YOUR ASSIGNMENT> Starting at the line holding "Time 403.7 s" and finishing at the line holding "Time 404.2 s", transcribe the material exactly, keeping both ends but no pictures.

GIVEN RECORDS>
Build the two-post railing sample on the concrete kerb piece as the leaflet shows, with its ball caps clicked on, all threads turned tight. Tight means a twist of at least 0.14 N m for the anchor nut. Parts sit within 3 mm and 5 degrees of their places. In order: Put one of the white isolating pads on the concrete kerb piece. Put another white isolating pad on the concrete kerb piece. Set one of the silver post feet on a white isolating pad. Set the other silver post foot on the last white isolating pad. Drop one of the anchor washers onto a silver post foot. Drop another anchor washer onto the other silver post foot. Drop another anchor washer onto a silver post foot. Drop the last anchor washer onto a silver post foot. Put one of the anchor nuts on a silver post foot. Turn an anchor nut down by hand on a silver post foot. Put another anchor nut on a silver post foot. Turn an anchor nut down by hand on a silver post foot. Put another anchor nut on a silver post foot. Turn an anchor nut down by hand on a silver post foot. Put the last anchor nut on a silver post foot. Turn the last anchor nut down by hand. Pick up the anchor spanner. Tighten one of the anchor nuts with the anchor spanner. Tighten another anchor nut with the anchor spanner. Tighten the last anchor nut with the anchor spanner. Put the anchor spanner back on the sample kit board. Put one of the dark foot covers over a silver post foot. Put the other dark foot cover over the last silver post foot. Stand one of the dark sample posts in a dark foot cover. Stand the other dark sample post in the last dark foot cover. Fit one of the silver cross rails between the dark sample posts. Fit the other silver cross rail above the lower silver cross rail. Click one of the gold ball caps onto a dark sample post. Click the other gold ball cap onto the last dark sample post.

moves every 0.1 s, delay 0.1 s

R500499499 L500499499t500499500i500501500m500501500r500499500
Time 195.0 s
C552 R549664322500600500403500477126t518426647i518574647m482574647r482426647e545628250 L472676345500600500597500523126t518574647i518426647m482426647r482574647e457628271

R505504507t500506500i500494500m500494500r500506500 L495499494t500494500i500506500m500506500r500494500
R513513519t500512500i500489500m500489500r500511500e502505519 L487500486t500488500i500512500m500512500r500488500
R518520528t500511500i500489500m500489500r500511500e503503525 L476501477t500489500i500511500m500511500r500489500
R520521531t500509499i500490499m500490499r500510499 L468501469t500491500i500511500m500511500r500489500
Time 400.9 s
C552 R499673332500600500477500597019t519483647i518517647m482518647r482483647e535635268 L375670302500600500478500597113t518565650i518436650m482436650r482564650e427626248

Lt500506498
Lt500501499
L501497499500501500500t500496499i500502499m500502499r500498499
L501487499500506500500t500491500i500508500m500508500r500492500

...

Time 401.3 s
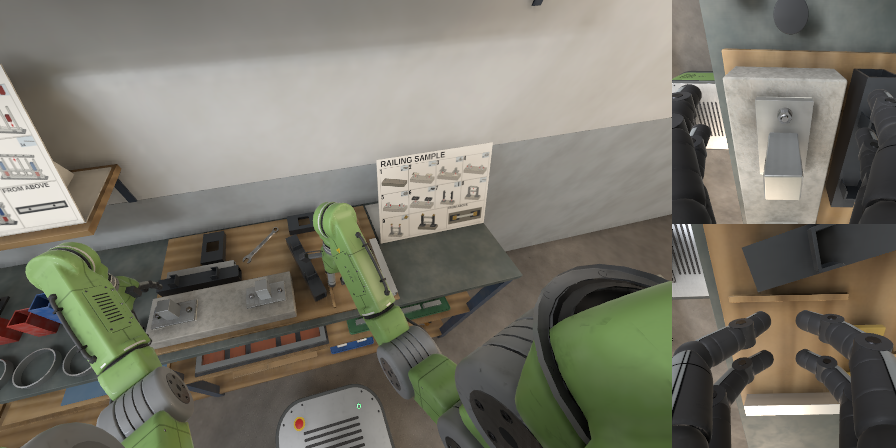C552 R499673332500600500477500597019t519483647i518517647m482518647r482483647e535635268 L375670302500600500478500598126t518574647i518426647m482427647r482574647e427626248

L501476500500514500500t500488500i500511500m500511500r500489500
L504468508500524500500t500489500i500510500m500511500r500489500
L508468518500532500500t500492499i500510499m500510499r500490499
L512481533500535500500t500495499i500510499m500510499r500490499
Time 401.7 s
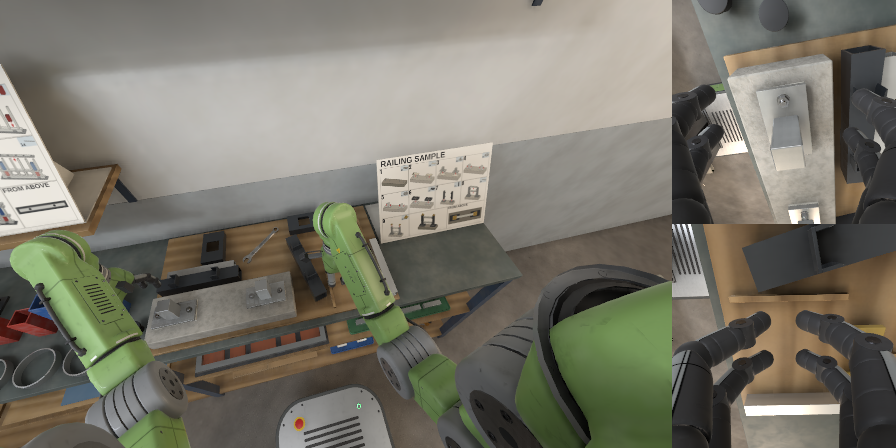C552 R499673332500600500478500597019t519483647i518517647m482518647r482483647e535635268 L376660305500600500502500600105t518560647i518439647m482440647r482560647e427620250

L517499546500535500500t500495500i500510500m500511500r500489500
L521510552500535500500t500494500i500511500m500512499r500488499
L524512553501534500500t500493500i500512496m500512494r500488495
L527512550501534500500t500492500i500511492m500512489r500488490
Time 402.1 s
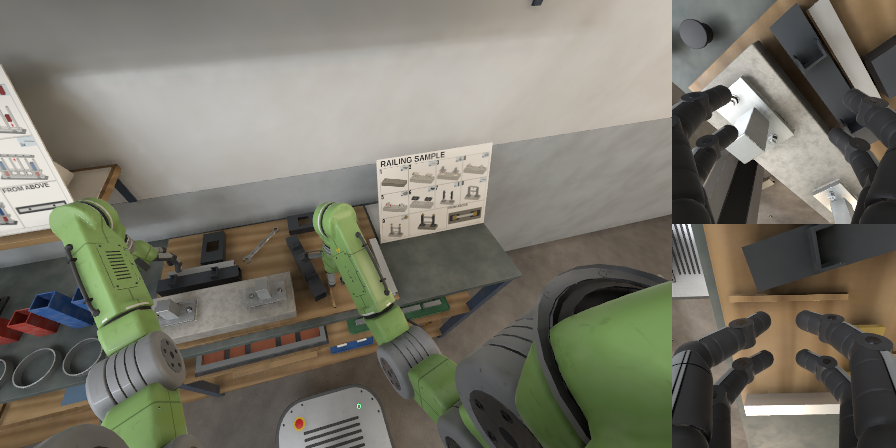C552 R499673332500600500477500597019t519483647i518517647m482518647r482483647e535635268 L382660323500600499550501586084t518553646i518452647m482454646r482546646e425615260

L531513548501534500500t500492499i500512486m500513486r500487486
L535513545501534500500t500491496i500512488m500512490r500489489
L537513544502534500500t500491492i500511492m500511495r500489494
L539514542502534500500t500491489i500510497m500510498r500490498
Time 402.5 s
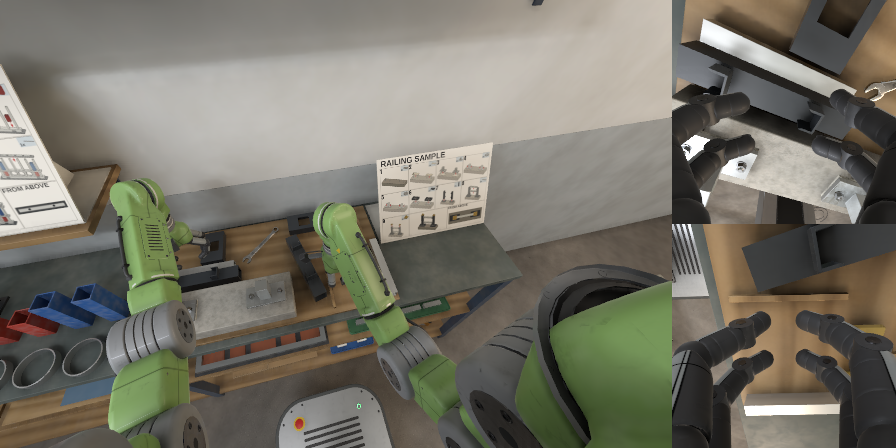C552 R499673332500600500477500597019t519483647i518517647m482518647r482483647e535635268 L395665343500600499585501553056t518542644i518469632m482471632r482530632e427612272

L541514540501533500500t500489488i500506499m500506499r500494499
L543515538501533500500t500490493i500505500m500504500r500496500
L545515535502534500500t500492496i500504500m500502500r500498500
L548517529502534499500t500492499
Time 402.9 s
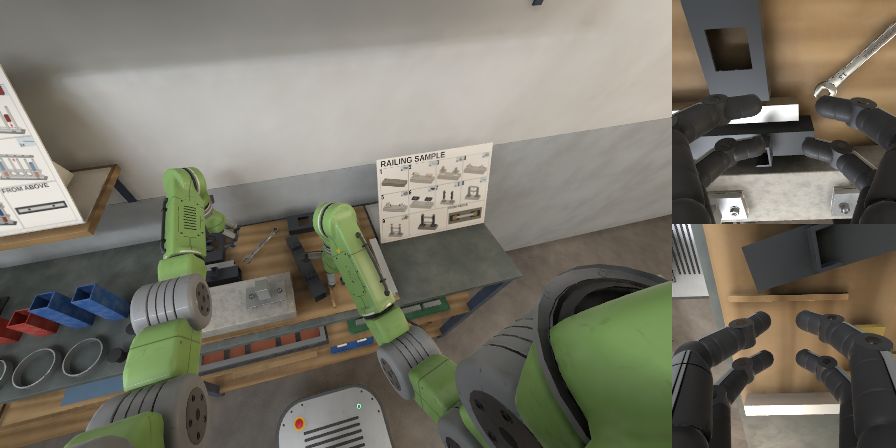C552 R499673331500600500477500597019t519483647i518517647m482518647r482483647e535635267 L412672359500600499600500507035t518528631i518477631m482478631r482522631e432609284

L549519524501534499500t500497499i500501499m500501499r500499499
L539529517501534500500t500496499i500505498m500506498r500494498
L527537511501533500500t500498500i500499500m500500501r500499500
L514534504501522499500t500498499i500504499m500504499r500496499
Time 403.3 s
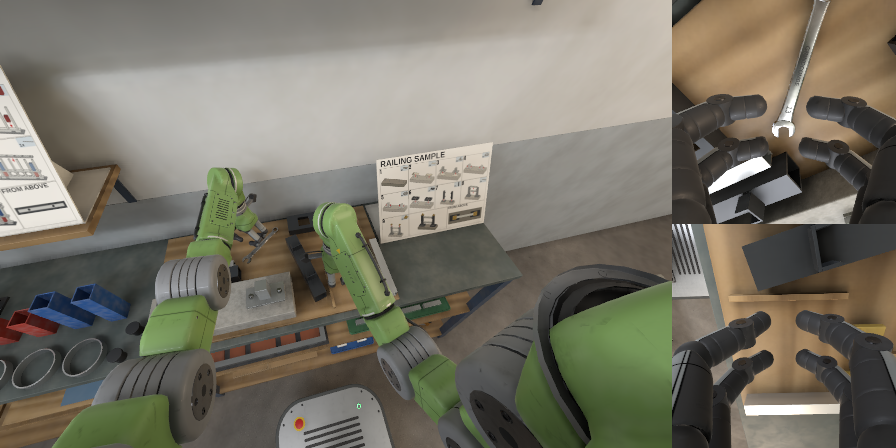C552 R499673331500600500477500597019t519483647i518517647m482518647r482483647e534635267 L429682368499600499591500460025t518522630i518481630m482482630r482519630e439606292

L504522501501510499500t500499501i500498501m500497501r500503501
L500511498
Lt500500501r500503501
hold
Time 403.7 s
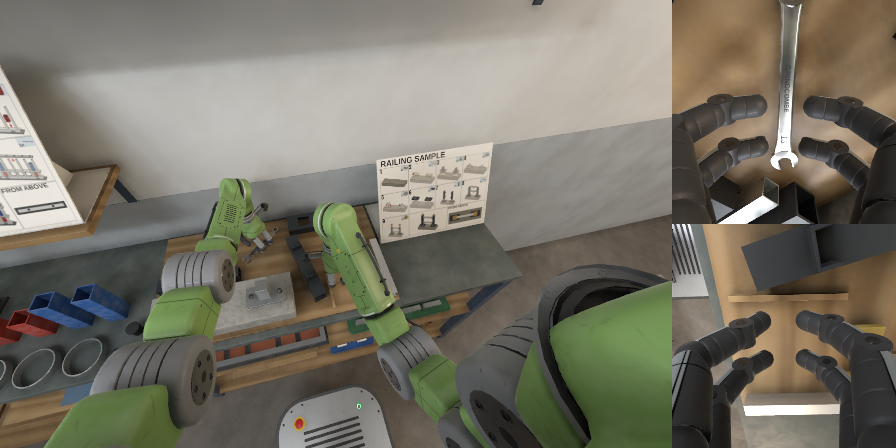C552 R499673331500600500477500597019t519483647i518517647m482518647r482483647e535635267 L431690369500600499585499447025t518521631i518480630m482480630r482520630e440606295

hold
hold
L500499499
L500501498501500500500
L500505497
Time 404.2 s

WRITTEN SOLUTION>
Time 403.7 s
C552 R499673331500600500477500597019t519483647i518517647m482518647r482483647e535635267 L431690369500600499585499447025t518521631i518480630m482480630r482520630e440606295

hold
hold
L500499499
L500501498501500500500
L500505497
Time 404.2 s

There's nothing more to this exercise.